Bazı müşteriler ile atıştığımız ya da konuştuğumuz olurdu. Beni gıyabımda Raşit Âbi zanneden ve bizim yanımıza uğrayanlara: "Aman, onunla konuşmayın, onun cazibesine kapılırsınız." diye tembih bile eden bazılarının olduğunu da sonradan öğreniyorduk. Raşit Âbinin Nurlar sayesinde, ilkokul mezunu bile olmamasına rağmen, öyle bir cazibesi vardı yani.
İşte, gerek kaldığımız dershanede gerek de el arabasının başında, ilk okuduğumuz bazı kısımları hiç unutamam. Bazılarının ise, okuma hatıraları olurdu ki bunlar bizde daha derin izler bırakırdı.
O dönem bugünkü gibi, telefon imkânları veya mevzulara, kelimelere kolay ulaşma yolları yoktu. Çoğu, okuma yazma, fihrist yapma yoluyla mevzuları aklımızda tutmaya, bir araya getirmeye çalışıyorduk. Böyle, birçok fihristimiz olmuştu mesela.
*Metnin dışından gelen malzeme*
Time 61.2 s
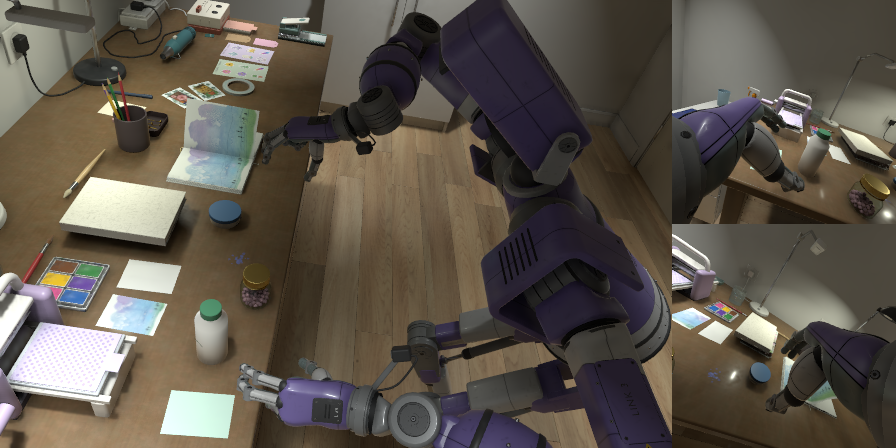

O dönemden kalma olacak ki elimde kalem olmadan kitap okuyamıyorum. Hani, Zübeyir Âbinin onu tedavi etmeye çalışan Doktor Mehmet Akay'a "Kardeşim Mehmet Akay, Nurları çok okumak ve neşretmek, bende bir kara sevda olmuş. Bir fikr-i sabit hâline gelmiş.Buna deva olacak bir ilaç var mı sende?" dediği gibi, bizde de elimizde kalem olmadan okuyamamak, bir fikr-i sabit olmuş. Kalemi elime almazsam, boşlukta hissediyorum kendimi.
Buradan, nereye geleceğim? O dönemde, bir okumamızda 32. Söz'de geçen "hayretinden parmağını ısırmak" deyimi çok dikkatimizi çekmişti. Çünkü bu tip deyimler Nurlarda pek geçmiyordu. Yine arkadaşlar arasında "Şu kelime nerede, bu kelime hangi eserde geçiyor?" şeklinde takılmalarımız olurdu. Bu fakir de bu deyimi epeyce irdelemiş ve kolayca bulunamaz, buna ulaşmak için de çok kitap okumaya vesile olur, beklentisiyle birçok yerde mevzu etmiştik. Fakat daha önemlisi bu deyimi, geçtiği yerlerle birlikte okumak, daha başka bir hayrete, tefekküre vesile oluyordu. Birlikte okuyalım isterseniz:
Cenab-ı Allah, "zemini ve zeminin içindeki bütün zihayatı ve bilhassa insanın başını öyle bir fonograf-ı Rabbani ve bir musika-i İlâhi tarzında yapmış ki hikmet-i beşer, o sanat karşısında hayretinden parmağını ısırıyor."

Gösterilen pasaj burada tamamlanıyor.